I’ve got a gradle build with two projects. :foo
is an interactive application. :ship
has some custom tasks related to deployment. One task in particular from :ship
started to generate a warning in Gradle 5.1:
(file is in subproject :ship)
class FooTask extends DefaultTask {
FooTask() {
dependsOn(':foo:classes')
}
@TaskAction
void doAction() {
def cp = project.project(':foo').sourceSets.main.runtimeClasspath
project.javaexec({
classpath = cp
main = 'fooMain'
})
}
}
I am getting this warning:
The configuration :foo:runtimeClasspath was resolved without accessing the project in a safe manner. This may happen when
a configuration is resolved from a thread not managed by Gradle or from a different project. See https://docs.gradle.org/5.1/userguide/tro
ubleshooting_dependency_resolution.html#configuration_resolution_constraints for more details. This behaviour has been deprecated and is sch
eduled to be removed in Gradle 6.0.
at org.gradle.api.internal.artifacts.configurations.DefaultConfiguration.resolveToStateOrLater(DefaultConfiguration.java:534)
at org.gradle.api.internal.artifacts.configurations.DefaultConfiguration.access$2200(DefaultConfiguration.java:135)
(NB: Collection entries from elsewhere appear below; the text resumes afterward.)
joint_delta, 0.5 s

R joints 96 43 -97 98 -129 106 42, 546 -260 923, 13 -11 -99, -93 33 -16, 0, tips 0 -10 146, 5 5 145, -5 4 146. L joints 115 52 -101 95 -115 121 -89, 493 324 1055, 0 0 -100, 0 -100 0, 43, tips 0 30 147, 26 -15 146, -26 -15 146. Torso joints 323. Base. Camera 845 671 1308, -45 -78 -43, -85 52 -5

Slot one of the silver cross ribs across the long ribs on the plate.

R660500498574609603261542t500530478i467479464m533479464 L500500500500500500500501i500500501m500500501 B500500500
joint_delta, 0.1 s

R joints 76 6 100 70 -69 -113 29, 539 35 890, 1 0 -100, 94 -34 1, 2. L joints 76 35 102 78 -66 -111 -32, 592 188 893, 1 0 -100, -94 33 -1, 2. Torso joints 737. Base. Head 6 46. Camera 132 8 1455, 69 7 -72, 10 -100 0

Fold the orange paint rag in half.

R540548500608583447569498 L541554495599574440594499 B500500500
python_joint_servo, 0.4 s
at org.gradle.api.internal.artifacts.configurations.DefaultConfiguration$ConfigurationFileCollection.getSelectedArtifacts(DefaultConfiguration.java:1158)
at org.gradle.api.internal.artifacts.configurations.DefaultConfiguration$ConfigurationFileCollection.getFiles(DefaultConfiguration.java:1147)
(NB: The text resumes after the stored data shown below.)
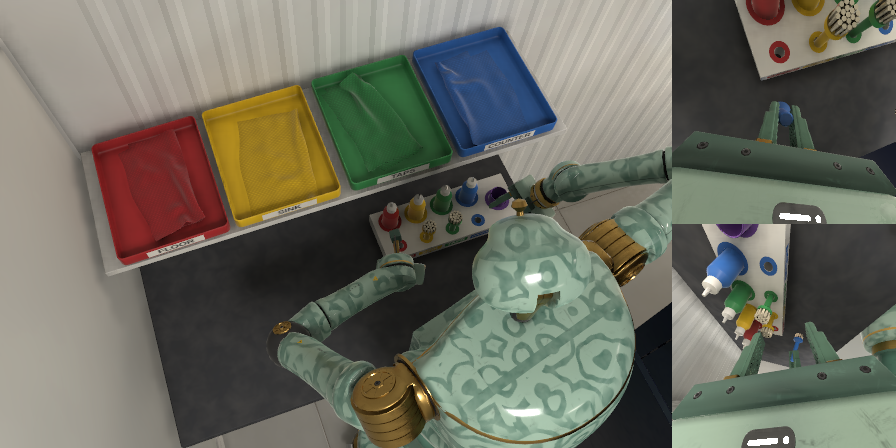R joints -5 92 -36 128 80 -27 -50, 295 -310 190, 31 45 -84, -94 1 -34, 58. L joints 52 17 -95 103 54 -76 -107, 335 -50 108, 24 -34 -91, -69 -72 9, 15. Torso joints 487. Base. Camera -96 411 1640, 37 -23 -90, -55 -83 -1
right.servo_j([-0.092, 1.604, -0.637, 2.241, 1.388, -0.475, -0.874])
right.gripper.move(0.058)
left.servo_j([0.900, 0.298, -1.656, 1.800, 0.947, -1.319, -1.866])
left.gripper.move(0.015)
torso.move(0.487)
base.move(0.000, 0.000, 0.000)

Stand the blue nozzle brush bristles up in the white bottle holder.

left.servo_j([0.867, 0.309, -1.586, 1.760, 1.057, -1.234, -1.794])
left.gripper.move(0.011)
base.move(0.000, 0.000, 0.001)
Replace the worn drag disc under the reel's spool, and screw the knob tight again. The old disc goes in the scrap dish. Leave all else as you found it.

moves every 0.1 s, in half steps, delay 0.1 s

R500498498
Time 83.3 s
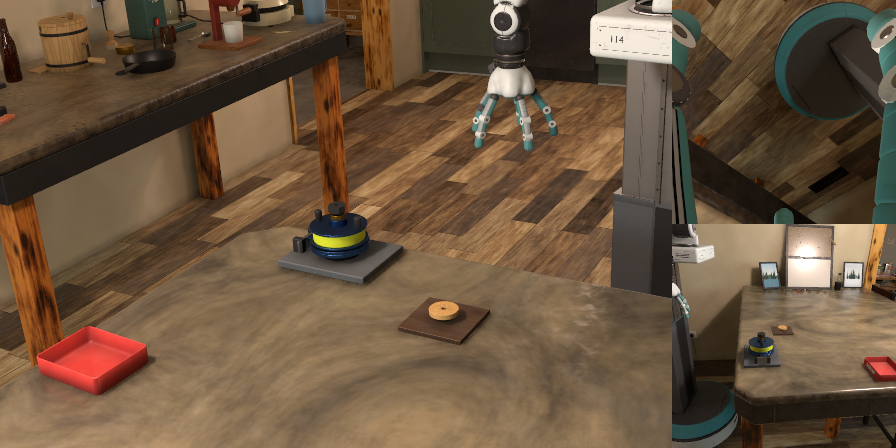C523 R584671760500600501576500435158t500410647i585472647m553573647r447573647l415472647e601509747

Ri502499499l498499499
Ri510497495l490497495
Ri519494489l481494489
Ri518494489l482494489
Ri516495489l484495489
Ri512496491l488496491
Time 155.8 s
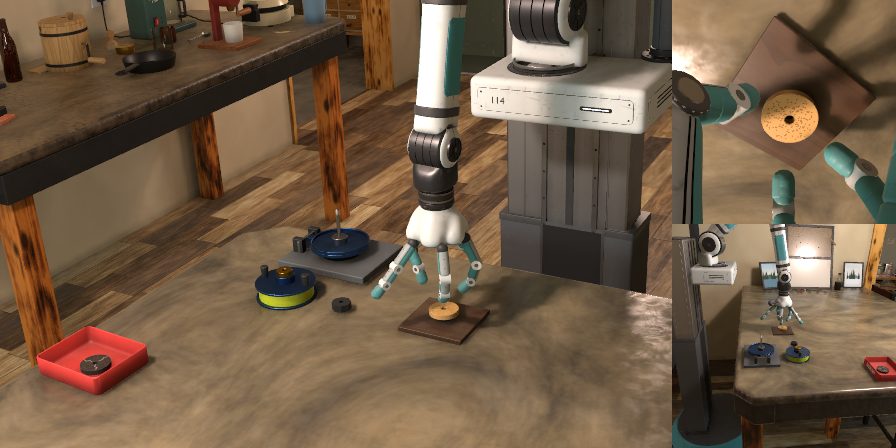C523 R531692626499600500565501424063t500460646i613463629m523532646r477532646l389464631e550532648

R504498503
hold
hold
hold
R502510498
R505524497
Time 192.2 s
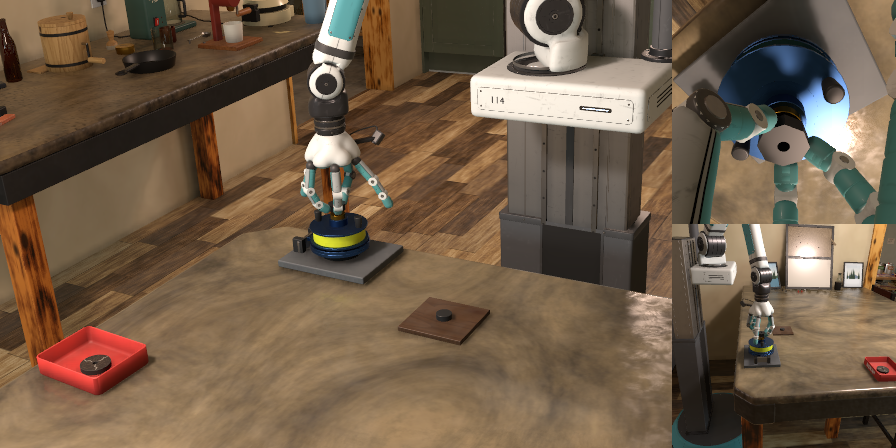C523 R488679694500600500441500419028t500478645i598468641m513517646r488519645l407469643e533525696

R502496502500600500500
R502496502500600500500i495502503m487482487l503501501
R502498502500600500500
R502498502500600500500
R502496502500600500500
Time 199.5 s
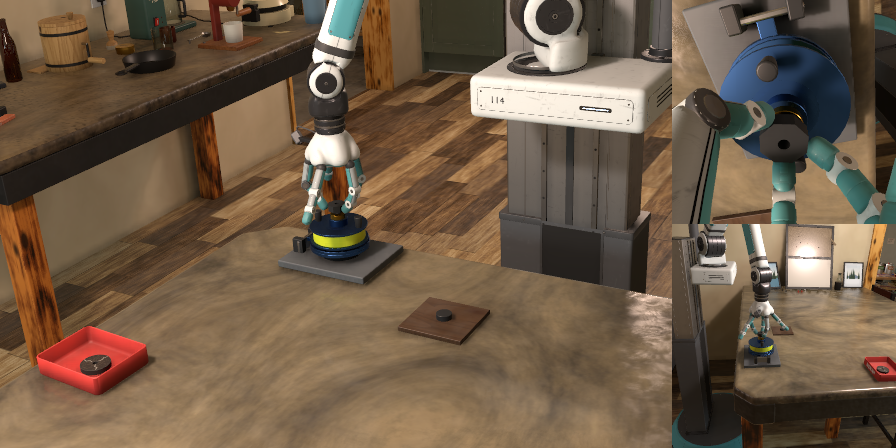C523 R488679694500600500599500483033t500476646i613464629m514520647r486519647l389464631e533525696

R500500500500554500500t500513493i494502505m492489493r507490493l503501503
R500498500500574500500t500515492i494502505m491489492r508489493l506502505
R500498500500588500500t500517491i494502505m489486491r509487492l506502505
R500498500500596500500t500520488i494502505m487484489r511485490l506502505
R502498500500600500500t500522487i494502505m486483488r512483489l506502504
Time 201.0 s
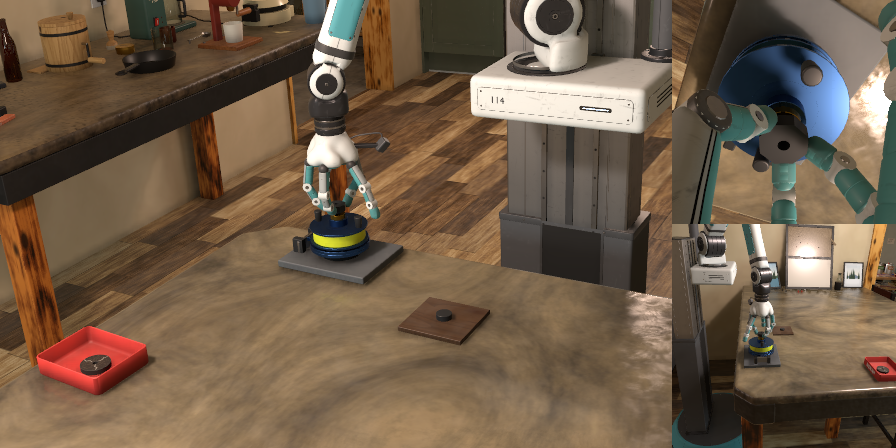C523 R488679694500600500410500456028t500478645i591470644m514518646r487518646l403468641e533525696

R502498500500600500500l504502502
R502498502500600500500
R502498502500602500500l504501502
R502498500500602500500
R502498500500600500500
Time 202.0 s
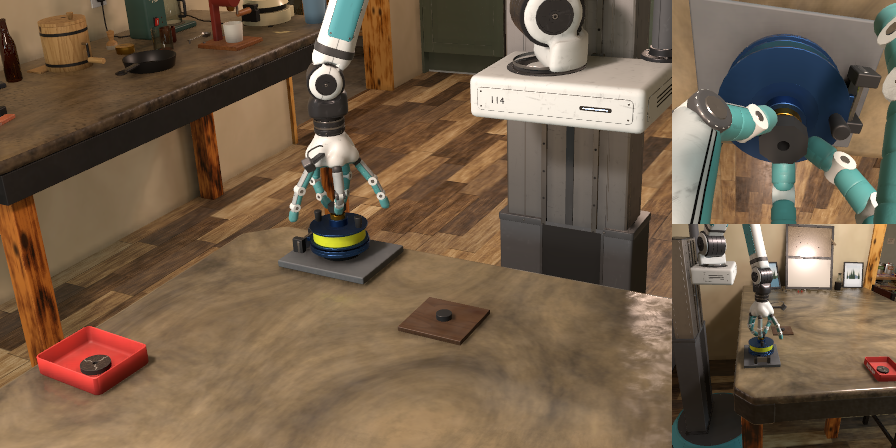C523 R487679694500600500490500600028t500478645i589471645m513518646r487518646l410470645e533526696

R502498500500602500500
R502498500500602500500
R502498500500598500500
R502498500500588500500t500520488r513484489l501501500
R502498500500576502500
at org.gradle.api.internal.file.AbstractFileCollection.iterator(AbstractFileCollection.java:72)
at org.gradle.api.internal.artifacts.configurations.DefaultConfiguration.iterator(DefaultConfiguration.java:462)
at com.google.common.collect.ImmutableCollection$Builder.addAll(ImmutableCollection.java:384)
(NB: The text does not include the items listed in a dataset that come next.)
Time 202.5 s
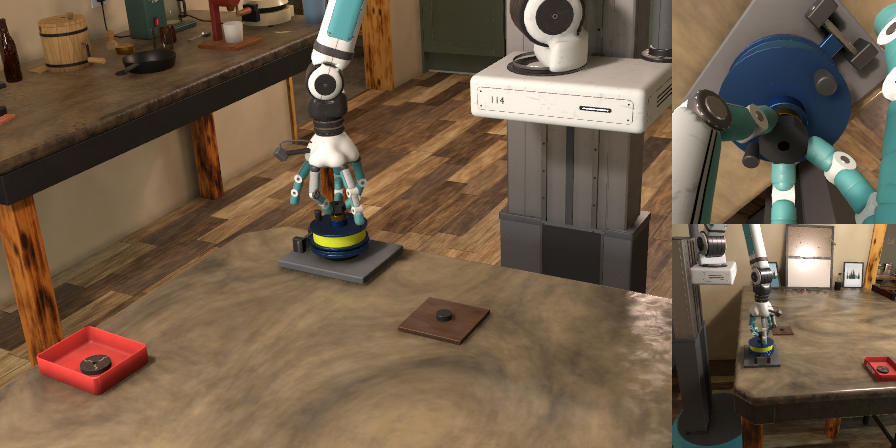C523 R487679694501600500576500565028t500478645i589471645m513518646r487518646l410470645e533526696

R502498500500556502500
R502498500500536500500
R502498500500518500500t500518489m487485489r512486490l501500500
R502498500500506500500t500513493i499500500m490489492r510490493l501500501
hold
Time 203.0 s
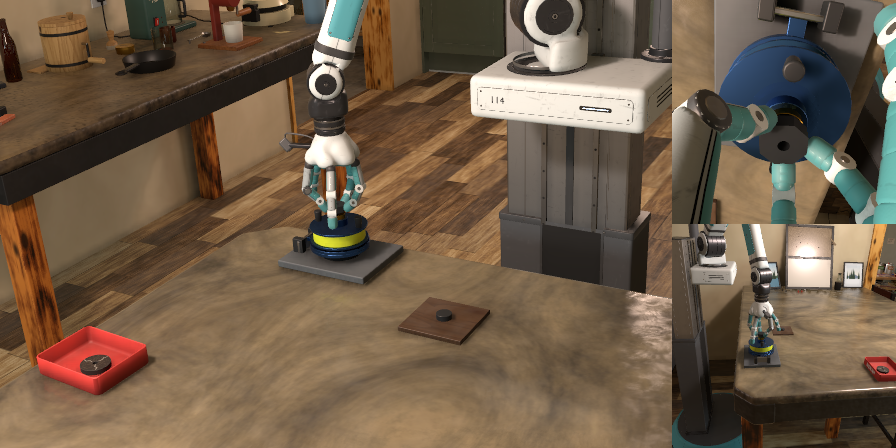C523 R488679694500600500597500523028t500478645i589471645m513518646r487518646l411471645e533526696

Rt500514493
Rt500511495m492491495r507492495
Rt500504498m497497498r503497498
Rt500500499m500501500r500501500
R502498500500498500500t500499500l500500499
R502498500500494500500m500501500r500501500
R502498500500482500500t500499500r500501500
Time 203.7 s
at com.google.common.collect.ImmutableCollection$ArrayBasedBuilder.addAll(ImmutableCollection.java:476)
at com.google.common.collect.ImmutableSet$Builder.addAll(ImmutableSet.java:518)
at org.gradle.api.internal.file.CompositeFileCollection.getFiles(CompositeFileCollection.java:80)
at org.gradle.api.internal.file.CompositeFileCollection.iterator(CompositeFileCollection.java:67)
at org.gradle.util.CollectionUtils.join(CollectionUtils.java:561)
at org.gradle.process.internal.JavaExecHandleBuilder.getAllJvmArgs(JavaExecHandleBuilder.java:59)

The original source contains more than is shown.